A Survey on Speech LLMs

https://arxiv.org/pdf/2410.18908


Contents

4.Multimodal Information Fusion

5.Training Strategies


4. Multimodal Information Fusion

Critical issue (in Speech LLM)??

\(\rightarrow\) Alignment btw (1) audio modality & the (2) text modality


Requires 2 steps

  • Step 1) Audio Feature Post-Process
  • Step 2) Audio and Text Connection


Step 1) “Audio Feature” Post-Process

$\rightarrow$ Focuses on determining “what specific audio info” is needed


Tend to directly use the “final layer” output of the encoder

Approaches

  • # 1. Extract the “output of the final layer” of the encoder

  • # 2. Using “intermediate layer outputs” to capture more granular features
  • # 3. “Attention” mechanisms to emphasize relevant parts of the audio signal


Step 2) Audio & Text Connection

$\rightarrow$ Addresses how to “effectively combine” these two types of information.


Audio feature must be integrated with the textual modality!

\(\rightarrow\) To enable the LLM to perform the final inference.


Classified into 2 categories:

  • (1) Transforming the audio feature into the textual modality space
  • (2) Merging the audio and textual modality spaces


a) “Audio-to-Text” Modality Conversion

LLMs are primarily designed for “TEXT”modalities!

  • How?
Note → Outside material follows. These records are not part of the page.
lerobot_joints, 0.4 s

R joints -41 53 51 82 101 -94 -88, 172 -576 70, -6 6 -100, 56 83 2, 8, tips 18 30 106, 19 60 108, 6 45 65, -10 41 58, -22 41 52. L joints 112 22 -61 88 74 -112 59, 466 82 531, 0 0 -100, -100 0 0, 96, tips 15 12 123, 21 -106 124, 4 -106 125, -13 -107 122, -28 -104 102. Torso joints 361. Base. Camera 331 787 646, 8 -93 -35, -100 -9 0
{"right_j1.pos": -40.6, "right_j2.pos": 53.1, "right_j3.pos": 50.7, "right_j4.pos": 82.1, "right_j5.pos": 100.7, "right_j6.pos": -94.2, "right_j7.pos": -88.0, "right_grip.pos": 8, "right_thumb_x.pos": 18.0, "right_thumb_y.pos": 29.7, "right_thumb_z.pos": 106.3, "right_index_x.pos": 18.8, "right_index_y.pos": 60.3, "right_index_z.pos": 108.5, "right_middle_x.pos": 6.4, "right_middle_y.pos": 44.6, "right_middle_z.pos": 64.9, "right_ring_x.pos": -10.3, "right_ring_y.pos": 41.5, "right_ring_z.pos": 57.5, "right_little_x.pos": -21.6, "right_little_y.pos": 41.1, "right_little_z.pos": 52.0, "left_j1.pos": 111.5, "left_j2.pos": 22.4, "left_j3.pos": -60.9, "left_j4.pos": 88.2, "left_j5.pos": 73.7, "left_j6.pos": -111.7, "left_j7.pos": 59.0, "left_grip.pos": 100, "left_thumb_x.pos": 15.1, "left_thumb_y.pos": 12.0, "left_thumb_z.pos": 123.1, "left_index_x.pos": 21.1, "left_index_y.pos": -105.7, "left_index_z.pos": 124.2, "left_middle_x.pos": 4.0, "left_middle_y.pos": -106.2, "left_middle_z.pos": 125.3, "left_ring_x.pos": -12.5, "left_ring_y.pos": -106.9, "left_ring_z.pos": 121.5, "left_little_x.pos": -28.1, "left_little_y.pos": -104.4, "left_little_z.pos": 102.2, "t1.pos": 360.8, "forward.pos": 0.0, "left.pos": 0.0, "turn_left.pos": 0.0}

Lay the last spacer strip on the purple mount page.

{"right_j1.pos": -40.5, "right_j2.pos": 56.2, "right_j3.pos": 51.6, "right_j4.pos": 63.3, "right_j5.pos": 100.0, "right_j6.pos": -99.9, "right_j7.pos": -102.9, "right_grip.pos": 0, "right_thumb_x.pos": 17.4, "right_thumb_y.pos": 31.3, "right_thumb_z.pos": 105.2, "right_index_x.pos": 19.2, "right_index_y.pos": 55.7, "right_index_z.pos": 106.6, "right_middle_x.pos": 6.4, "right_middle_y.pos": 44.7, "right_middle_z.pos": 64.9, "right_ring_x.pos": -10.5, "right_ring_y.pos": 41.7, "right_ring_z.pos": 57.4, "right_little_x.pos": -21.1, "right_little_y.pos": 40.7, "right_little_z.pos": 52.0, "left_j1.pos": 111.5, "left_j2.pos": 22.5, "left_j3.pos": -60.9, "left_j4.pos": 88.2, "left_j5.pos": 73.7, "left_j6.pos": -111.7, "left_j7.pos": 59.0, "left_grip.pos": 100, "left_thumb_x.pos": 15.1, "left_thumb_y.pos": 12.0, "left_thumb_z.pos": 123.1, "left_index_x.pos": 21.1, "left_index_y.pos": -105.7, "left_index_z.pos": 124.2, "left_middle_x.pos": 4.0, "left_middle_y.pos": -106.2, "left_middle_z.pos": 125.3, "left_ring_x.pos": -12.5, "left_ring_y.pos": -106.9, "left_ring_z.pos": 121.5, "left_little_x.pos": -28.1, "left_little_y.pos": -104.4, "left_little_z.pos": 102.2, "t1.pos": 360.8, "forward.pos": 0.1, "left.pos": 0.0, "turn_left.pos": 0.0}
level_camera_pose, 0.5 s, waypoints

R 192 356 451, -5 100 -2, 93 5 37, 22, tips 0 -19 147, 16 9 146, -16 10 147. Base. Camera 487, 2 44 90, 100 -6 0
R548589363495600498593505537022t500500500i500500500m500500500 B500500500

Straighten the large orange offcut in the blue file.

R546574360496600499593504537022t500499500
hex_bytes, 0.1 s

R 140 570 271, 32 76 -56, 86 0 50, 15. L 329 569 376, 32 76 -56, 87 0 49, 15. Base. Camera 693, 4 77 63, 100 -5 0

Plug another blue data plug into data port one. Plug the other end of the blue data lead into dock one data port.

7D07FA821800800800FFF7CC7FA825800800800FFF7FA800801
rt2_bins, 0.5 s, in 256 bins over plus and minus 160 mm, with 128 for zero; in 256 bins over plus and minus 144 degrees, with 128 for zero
Employ “projector”
    • To transform the extracted audio modality features
  • Effect? Minimizes modifications to the LLM


Two common methods are employed!

figure2


(1) Direct Projection

  • Step 1) Projection
    • Directly projected into the LLM’s text feature space
  • Step 2) Concatenate
    • Audio embeddings are then concatenated with the input text’s embedding vector
  • Step 3) Feed to LLM


(2) Token Mapping

  • Step 1) Map into tokens

    • Audio feature information is mapped into text tokens
  • Step 2) Concatenate

    • Audio tokens are combined with the text tokens

      \(\rightarrow\) Token sequence that includes both audio and text info

  • Step 3) Feed to LLM


b) “Combining” Audio and Text Feature Space

Above method: Does not achieve lossless modality fusion in the true sense

\(\rightarrow\) Information loss may occur during modality conversion!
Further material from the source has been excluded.